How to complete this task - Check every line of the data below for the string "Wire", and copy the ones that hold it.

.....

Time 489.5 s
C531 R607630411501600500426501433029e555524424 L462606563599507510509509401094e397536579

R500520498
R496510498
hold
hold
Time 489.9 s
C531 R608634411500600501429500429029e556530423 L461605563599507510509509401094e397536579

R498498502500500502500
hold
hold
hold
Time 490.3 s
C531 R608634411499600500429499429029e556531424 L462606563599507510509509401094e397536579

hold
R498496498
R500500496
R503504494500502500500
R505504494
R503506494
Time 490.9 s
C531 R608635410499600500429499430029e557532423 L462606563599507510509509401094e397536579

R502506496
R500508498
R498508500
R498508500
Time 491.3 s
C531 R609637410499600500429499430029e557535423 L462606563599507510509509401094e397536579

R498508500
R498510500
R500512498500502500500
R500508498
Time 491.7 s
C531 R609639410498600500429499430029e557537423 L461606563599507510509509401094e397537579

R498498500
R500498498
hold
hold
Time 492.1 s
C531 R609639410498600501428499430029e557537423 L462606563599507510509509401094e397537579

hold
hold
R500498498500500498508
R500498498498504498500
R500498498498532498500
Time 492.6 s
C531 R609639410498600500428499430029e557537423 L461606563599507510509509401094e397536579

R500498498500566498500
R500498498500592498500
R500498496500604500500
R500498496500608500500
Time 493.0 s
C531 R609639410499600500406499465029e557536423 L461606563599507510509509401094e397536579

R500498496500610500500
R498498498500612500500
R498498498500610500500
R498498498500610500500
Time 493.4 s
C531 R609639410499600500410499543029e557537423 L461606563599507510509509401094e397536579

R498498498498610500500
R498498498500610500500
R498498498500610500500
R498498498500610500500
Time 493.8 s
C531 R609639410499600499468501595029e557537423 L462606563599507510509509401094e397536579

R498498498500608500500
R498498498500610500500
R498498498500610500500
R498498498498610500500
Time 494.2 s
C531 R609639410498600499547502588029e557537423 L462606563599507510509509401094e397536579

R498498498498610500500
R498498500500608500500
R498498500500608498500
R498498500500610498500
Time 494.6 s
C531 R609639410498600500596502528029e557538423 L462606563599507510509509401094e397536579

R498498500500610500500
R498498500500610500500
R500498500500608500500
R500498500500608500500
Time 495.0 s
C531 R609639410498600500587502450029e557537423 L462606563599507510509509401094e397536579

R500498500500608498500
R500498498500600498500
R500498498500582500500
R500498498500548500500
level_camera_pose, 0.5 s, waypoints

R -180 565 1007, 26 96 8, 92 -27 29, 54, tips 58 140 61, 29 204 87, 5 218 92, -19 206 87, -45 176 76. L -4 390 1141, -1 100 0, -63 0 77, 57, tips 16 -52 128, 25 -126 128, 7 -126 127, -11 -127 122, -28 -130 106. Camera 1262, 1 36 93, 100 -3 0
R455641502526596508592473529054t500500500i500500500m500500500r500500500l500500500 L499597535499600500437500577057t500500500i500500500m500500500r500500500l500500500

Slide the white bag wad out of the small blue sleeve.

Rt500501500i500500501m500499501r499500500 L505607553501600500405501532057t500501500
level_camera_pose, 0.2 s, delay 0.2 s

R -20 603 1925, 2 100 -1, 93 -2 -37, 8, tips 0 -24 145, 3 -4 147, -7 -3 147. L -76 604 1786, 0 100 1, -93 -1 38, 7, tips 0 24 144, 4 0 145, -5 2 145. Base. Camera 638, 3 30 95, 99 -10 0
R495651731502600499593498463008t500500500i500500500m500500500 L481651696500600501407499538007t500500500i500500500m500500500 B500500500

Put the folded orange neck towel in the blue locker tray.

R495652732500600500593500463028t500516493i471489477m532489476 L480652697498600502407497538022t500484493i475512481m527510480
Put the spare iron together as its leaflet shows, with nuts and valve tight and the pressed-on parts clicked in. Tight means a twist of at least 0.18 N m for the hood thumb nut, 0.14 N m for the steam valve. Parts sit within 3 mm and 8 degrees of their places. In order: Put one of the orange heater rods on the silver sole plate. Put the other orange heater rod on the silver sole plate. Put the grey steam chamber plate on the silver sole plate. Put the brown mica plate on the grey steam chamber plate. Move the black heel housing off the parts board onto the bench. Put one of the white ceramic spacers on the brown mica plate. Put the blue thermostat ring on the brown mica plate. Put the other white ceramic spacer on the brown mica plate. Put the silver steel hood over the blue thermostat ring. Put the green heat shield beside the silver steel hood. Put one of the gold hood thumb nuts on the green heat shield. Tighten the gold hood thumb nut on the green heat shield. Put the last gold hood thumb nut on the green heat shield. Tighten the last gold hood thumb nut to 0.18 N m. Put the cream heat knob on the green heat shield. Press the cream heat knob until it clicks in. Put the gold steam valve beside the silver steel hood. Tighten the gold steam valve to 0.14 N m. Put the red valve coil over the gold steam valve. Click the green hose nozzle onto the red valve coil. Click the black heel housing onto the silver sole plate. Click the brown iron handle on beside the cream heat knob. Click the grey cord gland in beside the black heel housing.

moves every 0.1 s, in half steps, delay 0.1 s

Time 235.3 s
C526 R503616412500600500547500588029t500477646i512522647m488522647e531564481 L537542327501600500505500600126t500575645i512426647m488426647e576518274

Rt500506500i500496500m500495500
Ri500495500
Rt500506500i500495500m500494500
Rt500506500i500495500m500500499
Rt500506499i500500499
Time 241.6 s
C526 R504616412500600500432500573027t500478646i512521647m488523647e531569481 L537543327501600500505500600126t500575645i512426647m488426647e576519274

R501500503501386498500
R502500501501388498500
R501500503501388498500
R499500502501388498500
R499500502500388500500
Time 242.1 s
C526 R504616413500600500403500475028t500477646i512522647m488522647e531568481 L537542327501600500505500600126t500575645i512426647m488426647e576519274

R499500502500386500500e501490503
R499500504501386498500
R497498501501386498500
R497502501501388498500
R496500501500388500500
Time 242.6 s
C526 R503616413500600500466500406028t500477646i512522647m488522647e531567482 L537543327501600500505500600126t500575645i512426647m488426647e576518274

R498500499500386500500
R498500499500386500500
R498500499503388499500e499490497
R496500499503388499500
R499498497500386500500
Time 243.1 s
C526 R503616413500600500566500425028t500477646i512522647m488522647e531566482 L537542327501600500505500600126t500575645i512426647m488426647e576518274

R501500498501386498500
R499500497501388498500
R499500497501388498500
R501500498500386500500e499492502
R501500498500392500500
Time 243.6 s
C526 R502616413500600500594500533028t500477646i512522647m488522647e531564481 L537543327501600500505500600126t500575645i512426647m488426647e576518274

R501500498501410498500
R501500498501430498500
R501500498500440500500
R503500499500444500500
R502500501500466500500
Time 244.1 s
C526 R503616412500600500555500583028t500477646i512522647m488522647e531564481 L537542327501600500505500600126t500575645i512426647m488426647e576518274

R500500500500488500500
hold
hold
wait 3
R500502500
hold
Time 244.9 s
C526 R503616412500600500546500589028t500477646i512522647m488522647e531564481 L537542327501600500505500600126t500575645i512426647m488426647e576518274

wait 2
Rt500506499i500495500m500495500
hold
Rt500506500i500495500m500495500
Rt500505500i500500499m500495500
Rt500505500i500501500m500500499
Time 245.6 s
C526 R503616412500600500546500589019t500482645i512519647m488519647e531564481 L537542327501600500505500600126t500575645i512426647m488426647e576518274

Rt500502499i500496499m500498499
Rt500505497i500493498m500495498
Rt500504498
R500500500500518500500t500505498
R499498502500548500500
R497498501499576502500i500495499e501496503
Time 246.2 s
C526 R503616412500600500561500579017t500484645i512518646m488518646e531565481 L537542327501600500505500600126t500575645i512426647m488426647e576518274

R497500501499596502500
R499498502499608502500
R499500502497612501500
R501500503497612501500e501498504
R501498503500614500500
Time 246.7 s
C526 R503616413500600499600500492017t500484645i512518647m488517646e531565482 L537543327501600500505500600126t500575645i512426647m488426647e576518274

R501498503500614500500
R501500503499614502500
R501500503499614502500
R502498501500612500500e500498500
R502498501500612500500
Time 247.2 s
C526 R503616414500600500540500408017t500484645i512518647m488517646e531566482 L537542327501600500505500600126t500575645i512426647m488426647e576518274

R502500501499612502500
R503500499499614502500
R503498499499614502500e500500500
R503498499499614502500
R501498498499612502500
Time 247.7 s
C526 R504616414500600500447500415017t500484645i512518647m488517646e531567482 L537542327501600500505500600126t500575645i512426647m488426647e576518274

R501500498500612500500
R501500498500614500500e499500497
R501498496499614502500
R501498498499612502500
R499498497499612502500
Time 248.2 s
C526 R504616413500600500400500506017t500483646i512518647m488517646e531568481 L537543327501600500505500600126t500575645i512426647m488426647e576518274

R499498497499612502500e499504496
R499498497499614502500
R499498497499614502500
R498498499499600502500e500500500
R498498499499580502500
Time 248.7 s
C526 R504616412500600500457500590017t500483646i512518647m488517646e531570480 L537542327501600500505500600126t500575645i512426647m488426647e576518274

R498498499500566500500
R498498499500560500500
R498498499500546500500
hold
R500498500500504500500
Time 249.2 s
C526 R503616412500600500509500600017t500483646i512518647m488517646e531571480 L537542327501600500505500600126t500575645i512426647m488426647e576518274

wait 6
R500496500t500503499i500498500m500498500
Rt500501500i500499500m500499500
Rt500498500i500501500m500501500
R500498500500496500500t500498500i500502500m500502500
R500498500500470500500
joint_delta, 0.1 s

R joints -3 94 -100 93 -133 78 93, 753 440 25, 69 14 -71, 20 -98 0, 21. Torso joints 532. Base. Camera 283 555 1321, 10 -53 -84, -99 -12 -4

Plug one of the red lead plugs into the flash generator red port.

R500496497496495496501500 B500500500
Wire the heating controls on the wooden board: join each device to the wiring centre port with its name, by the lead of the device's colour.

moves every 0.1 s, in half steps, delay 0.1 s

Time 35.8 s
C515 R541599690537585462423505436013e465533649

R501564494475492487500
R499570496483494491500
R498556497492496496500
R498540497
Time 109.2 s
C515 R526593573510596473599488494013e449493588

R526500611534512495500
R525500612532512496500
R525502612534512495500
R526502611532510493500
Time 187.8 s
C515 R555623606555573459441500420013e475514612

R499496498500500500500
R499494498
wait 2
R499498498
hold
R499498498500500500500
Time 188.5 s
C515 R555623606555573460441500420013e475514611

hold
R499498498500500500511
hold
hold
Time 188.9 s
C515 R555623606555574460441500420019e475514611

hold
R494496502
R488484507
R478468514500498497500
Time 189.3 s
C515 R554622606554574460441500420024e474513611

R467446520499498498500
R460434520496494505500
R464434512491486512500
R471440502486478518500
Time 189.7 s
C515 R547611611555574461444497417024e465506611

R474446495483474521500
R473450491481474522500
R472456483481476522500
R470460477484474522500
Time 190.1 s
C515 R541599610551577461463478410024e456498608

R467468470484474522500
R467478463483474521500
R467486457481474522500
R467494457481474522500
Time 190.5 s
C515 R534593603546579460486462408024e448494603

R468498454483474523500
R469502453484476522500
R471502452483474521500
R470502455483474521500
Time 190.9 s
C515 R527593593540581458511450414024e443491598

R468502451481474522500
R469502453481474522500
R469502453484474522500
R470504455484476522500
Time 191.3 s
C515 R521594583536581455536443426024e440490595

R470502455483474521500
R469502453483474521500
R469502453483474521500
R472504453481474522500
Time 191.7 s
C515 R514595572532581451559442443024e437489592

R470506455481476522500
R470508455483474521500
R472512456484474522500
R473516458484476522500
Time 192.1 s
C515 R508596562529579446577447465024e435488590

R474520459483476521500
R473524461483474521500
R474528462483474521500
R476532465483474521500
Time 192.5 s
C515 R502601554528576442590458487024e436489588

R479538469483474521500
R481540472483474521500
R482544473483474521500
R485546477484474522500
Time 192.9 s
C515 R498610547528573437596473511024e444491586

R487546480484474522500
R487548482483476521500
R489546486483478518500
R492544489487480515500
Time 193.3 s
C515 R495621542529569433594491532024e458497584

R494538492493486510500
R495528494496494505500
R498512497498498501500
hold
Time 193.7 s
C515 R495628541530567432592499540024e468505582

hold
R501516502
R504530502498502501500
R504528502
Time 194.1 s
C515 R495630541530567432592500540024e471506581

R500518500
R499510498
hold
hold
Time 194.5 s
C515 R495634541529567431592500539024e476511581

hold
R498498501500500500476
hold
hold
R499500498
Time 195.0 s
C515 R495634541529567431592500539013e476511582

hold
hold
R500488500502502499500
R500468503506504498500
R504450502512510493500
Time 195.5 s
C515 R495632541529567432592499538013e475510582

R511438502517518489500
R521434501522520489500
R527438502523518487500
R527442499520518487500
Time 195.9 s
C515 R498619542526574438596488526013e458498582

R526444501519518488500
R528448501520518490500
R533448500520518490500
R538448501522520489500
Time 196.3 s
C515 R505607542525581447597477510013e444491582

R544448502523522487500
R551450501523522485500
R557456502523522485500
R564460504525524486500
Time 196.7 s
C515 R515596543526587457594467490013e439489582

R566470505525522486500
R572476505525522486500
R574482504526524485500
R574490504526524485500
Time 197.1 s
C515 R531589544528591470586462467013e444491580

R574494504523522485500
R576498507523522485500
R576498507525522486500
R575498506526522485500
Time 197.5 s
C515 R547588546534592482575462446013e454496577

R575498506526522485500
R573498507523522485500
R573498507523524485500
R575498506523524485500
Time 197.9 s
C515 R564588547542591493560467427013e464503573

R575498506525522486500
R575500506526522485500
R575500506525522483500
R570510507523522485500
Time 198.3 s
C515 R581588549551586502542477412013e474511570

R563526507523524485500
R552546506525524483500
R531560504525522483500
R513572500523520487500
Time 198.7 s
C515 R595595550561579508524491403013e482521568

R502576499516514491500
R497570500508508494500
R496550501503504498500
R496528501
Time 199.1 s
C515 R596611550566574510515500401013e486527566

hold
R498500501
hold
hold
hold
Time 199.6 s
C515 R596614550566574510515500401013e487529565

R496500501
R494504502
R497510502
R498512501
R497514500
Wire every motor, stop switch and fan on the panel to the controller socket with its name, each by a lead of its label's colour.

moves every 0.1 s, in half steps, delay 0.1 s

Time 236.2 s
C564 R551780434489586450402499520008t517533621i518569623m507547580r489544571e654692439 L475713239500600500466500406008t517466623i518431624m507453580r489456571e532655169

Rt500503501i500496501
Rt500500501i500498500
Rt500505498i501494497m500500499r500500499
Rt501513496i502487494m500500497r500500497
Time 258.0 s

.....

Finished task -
Wire the heating controls on the wooden board: join each device to the wiring centre port with its name, by the lead of the device's colour.
Wire every motor, stop switch and fan on the panel to the controller socket with its name, each by a lead of its label's colour.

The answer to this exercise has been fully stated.